Clinical override of referral criteria may be requested in the following situations:

  • Inability to include essential referral information. If a specific test result is unable to be obtained due to access, financial, religious, cultural or consent reasons.
  • Patient does not meet minimum referral criteria. If the patient does not meet the criteria for referral but the referring practitioner believes that the patient requires specialist review.
  • Presence of clinical modifiers. The presence of clinical modifiers (as listed above in Standard referral information) may impact on the categorisation of a patient.

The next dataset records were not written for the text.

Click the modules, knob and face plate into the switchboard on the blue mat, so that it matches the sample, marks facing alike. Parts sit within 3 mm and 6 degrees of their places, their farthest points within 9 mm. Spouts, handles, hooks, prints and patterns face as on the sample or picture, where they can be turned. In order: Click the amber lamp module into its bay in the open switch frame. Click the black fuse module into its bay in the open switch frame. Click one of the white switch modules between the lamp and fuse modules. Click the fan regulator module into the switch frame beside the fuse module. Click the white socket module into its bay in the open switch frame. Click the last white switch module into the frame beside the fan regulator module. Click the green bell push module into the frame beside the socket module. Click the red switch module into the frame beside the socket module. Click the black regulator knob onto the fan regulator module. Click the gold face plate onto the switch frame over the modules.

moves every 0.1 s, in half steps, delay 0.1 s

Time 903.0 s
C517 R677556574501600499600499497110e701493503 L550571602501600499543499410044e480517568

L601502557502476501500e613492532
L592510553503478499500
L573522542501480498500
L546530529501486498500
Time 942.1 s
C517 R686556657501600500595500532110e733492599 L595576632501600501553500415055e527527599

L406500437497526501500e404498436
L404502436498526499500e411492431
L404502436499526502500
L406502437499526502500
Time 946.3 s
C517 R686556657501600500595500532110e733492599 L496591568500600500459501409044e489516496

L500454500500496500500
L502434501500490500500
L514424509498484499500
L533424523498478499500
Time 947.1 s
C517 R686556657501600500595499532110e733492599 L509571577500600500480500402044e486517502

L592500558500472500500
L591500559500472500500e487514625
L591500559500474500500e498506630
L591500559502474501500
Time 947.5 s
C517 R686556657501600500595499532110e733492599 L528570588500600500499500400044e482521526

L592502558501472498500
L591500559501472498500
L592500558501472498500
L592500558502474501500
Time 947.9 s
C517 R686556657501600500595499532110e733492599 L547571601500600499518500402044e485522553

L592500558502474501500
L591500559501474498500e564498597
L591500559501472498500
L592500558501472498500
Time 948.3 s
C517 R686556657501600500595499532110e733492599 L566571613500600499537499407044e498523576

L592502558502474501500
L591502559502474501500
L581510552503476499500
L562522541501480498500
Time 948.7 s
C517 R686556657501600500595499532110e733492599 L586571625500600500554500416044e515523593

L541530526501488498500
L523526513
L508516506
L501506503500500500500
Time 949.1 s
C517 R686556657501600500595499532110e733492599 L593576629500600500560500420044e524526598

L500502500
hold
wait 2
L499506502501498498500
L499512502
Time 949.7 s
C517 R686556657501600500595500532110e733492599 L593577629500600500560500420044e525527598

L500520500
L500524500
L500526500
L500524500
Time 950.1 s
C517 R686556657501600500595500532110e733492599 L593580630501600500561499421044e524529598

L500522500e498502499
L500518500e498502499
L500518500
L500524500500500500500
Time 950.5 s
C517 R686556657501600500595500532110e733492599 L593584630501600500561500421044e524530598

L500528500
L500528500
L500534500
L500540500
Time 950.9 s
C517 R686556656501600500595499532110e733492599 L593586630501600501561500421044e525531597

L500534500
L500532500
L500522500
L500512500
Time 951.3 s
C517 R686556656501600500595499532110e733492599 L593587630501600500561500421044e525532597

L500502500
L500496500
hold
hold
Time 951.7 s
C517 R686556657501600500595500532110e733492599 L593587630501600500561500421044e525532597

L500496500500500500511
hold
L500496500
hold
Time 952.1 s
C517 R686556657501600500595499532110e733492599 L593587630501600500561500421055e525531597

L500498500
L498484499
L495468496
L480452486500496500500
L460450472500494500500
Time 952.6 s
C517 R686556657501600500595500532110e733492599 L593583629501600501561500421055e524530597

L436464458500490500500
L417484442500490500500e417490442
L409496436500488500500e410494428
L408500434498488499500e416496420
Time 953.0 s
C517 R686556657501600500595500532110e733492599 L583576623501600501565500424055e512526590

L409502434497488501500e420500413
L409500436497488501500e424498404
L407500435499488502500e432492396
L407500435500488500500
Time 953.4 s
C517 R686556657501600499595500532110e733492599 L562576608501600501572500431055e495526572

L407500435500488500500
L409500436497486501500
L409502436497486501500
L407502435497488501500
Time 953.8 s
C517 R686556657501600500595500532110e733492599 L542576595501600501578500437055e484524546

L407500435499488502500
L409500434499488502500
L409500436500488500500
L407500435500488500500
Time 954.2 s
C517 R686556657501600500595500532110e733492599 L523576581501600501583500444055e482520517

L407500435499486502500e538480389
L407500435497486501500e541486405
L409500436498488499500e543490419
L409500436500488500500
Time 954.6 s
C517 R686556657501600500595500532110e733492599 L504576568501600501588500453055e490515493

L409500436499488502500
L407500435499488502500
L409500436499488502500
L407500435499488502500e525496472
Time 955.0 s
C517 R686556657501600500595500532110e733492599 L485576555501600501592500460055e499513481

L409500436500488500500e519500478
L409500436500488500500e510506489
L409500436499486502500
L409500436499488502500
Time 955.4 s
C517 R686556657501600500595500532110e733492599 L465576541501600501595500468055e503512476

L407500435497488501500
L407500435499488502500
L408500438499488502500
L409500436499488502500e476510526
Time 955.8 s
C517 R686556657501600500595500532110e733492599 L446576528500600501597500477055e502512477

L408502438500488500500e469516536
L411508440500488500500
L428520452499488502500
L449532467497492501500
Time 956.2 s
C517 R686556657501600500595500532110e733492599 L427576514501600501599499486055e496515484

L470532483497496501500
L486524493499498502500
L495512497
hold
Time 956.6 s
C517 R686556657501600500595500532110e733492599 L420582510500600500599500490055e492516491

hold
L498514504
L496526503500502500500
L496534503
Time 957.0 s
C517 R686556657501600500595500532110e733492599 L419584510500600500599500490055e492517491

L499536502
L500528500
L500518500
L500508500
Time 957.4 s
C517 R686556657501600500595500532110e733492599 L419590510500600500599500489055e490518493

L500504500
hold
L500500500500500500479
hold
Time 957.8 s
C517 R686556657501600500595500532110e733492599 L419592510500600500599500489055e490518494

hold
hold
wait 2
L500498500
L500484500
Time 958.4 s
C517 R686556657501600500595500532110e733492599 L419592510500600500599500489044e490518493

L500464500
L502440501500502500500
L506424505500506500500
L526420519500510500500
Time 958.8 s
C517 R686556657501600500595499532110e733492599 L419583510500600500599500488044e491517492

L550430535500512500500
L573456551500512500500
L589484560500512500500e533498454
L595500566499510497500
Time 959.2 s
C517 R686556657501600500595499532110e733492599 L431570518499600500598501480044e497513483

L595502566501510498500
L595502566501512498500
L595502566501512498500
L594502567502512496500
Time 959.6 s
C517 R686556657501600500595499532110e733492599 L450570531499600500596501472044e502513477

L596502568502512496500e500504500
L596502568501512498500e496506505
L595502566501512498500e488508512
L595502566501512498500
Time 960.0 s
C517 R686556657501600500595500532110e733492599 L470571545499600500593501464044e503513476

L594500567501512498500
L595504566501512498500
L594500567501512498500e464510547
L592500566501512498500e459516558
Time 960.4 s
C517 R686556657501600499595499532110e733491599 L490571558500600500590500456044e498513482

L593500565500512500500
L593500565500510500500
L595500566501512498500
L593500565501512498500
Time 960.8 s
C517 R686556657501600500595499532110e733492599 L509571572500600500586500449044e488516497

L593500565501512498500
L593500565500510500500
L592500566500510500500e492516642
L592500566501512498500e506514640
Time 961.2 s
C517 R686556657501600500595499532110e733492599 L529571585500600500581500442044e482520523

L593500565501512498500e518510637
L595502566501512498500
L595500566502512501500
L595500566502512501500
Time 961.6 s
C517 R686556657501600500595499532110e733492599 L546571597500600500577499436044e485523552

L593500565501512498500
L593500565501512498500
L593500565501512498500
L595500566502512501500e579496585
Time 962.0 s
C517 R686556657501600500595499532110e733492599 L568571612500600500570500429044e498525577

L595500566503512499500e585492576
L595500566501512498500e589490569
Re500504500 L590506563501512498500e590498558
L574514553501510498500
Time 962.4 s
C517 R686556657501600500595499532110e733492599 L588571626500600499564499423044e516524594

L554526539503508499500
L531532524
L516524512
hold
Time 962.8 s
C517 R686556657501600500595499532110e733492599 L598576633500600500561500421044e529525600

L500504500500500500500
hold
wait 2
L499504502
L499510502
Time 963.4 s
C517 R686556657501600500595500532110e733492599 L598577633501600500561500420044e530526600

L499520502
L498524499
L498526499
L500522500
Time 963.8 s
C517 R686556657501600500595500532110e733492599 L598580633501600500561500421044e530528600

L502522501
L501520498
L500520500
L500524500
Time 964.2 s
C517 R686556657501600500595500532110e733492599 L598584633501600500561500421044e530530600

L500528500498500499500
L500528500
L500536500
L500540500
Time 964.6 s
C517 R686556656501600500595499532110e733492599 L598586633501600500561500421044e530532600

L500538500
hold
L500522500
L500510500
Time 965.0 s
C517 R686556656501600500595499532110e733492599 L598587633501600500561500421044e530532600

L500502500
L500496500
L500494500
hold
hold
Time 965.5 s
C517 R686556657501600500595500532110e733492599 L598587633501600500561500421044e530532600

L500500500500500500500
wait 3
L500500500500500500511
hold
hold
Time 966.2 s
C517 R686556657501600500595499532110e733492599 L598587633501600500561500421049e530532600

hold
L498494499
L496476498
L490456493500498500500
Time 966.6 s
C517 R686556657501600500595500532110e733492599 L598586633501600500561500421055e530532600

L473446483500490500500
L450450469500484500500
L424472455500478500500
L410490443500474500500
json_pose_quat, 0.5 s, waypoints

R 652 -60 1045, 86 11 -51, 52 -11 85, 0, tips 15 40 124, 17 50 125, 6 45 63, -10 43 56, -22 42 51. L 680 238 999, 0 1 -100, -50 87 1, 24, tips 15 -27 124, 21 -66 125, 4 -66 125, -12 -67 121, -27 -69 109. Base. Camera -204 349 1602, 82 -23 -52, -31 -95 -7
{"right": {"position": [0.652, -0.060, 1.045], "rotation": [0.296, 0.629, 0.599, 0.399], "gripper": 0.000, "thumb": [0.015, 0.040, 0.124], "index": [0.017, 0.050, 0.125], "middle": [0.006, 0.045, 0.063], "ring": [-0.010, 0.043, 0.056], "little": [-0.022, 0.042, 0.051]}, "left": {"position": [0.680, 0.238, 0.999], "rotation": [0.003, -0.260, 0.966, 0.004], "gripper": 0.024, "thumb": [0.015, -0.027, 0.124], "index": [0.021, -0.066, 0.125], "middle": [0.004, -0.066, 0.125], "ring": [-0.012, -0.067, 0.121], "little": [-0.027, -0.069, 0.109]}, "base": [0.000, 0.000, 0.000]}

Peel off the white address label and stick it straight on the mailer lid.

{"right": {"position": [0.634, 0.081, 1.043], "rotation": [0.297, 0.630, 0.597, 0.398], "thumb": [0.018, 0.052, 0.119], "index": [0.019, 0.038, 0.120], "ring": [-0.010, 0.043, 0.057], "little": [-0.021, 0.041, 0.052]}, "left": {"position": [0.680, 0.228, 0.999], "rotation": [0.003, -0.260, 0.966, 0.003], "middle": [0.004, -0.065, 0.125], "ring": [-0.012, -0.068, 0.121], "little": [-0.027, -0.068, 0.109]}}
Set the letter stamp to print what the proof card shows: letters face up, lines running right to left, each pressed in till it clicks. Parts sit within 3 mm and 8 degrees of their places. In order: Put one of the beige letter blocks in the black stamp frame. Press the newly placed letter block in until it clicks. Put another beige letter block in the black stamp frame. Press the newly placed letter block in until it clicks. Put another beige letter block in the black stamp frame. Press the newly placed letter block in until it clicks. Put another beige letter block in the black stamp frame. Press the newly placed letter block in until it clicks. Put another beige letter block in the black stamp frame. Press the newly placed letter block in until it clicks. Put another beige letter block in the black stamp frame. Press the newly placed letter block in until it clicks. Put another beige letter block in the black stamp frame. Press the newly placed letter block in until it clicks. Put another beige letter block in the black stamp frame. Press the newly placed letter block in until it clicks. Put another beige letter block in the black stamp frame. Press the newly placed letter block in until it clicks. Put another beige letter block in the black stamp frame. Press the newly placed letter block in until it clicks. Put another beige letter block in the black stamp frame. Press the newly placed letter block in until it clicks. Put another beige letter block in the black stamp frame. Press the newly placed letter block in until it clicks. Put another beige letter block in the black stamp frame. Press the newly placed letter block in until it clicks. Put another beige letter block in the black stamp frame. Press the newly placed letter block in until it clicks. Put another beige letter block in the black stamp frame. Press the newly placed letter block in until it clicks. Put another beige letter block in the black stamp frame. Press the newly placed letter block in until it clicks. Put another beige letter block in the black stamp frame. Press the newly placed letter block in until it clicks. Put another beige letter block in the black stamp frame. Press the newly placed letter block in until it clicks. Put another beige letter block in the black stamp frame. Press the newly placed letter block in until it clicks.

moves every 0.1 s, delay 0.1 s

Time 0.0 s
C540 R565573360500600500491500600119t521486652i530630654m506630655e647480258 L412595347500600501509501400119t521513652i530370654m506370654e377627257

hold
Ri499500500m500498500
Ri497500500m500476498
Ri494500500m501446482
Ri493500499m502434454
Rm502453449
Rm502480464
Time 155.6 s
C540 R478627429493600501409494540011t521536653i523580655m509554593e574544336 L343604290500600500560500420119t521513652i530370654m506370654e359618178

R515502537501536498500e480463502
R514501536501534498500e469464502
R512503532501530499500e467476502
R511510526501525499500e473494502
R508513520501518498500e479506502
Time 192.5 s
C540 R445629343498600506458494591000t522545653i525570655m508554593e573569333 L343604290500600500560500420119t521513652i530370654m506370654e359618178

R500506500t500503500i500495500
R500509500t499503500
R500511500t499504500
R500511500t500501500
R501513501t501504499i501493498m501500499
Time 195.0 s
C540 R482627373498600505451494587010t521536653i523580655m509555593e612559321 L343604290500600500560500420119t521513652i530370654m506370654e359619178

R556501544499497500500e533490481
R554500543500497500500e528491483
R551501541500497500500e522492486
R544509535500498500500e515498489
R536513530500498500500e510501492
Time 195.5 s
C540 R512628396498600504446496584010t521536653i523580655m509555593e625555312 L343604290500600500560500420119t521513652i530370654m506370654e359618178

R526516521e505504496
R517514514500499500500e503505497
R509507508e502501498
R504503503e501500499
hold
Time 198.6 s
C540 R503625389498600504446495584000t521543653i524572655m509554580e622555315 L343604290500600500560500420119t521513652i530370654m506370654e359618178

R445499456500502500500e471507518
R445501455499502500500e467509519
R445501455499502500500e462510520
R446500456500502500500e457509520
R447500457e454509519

Include the reason for request for clinical override as part of the referral. Referrals are reviewed by the triaging specialist who determines the most appropriate course of action.

Out of catchment

West Moreton Health is responsible for providing a public health service to people who reside within its catchment area. To appropriately manage demand for service we do not accept referrals from outside this catchment area. If your patient does live outside the West Moreton Health area and it is deemed socially or clinically necessary for their care to be received in the West Moreton Health Service, inclusion of information regarding their particular medical and/or social factors will assist with the triaging of your referral.